Zmiany to dopiero powojenna historia. Nie następowało to łatwo. Jak to mówi ludowe przysłowie: wsi z człowieka nie wyrzucisz. I co z tego, że masowo zaczęto imigrować do miast, uczyć się zdobywać wykształcenie. Kompleks wiejski pozostaje żywy i to bardzo widać w pokoleniu moich rodziców.

Oto mamy polską chamofobię – traktowanie chłopów i wszystkiego co wiejskie jako czegoś gorszego, wstydliwego. Jeżeli ludziom daje się ciągle do zrozumienia, że są gorsi, nawet jeżeli ktoś jest inteligentem najwyższego stopnia – profesorem, ale pochodzenia chłopskiego to pozostaje inteligentem zza stodoły. Czy tacy ludzie nie mogą mieć kompleksu??

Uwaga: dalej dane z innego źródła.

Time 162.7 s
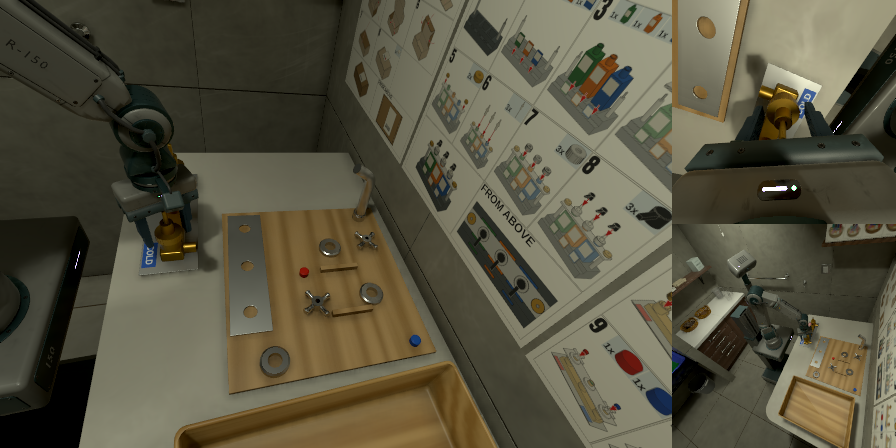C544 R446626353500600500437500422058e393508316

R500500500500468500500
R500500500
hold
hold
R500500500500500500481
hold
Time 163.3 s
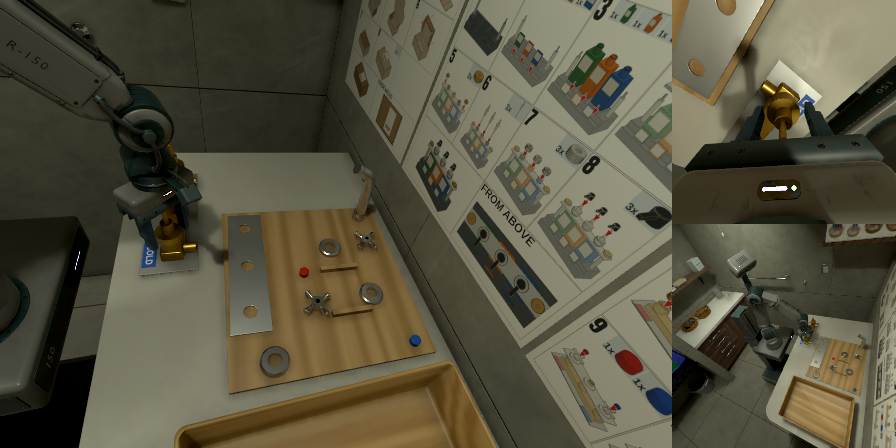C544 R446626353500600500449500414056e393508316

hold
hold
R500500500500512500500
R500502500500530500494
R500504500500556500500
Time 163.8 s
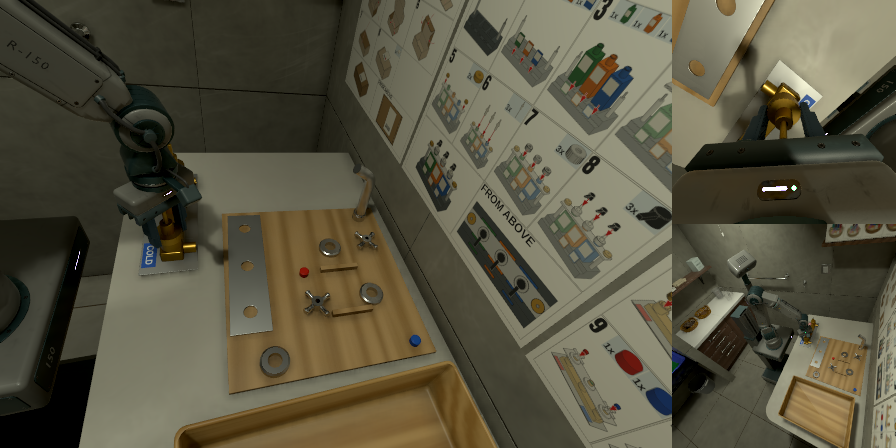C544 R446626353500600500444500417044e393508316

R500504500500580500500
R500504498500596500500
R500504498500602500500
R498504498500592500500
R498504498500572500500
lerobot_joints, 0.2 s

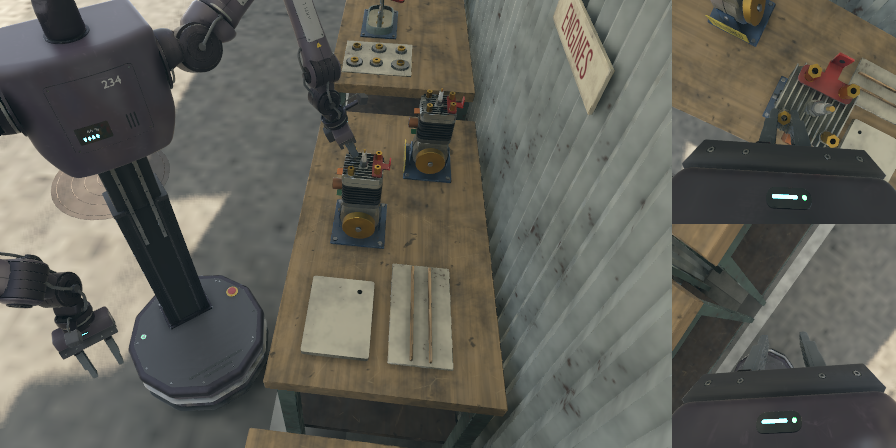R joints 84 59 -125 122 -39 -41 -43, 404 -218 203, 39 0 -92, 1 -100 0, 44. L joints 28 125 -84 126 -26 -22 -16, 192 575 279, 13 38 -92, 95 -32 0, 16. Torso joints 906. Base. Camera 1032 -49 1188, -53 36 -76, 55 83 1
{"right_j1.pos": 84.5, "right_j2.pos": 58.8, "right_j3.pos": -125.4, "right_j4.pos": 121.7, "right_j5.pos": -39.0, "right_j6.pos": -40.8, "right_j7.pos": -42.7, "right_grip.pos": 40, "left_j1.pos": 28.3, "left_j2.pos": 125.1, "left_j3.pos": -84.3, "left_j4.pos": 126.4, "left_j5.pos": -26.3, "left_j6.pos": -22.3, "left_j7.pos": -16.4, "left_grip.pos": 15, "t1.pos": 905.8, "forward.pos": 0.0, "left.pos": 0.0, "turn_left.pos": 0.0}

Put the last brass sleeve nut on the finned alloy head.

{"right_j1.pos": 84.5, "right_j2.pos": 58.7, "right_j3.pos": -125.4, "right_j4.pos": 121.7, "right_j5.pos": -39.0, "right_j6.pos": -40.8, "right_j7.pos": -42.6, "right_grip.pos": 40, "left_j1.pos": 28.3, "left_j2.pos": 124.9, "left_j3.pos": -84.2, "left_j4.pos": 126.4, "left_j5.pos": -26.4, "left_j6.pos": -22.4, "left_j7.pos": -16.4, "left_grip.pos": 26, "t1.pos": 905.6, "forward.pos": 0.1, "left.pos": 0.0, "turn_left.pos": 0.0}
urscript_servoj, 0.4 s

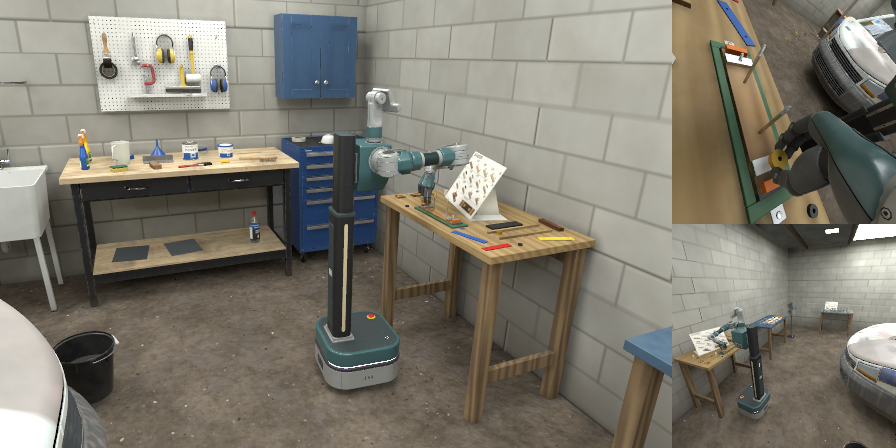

Mogłabym o tej książce opowiadać długo, poruszyłam tylko kilka kwestii. Czytałam ją jakby opisywała rzeczywistość z innego świata, niemożliwego by istniał . Dlatego tym bardziej szokujący jest fakt, że był to świat mojej babci Julii. Czasami coś o tym wspominała o swoim dzieciństwie, o wojnie, ale ja byłam za młoda by ją uważnie słuchać 🙁 Teraz już jej nie ma, a wraz z tą książką wracają urywki rozmów z nią.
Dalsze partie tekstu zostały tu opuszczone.